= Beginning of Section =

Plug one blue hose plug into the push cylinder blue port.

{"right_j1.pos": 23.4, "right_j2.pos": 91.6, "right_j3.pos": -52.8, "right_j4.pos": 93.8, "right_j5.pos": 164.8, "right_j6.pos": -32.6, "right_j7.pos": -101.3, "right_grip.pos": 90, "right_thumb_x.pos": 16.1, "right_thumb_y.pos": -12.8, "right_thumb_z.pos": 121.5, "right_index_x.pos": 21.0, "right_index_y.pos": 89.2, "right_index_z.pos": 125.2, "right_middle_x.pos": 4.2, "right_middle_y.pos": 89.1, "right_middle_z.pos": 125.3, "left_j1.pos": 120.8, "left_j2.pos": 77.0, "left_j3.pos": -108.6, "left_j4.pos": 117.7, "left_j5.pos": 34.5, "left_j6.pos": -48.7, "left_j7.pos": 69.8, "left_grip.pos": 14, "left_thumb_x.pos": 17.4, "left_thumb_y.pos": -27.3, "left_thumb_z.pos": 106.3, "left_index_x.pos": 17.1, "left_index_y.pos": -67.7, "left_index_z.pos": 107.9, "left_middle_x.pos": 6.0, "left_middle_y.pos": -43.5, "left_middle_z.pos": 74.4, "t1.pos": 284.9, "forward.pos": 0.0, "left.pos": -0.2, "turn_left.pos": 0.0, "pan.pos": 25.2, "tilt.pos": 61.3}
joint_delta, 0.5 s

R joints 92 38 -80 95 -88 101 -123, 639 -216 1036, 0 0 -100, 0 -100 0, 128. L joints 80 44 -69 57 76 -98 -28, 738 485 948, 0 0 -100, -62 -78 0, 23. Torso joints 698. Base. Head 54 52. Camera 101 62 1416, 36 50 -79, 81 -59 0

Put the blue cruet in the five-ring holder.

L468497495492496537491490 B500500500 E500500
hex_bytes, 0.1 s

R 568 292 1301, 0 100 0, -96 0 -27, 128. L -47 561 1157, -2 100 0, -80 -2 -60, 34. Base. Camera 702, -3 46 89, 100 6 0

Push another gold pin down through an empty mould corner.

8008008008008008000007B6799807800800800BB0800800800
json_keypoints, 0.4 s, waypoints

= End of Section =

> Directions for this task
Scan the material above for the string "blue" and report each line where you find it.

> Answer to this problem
Plug one blue hose plug into the push cylinder blue port.
Put the blue cruet in the five-ring holder.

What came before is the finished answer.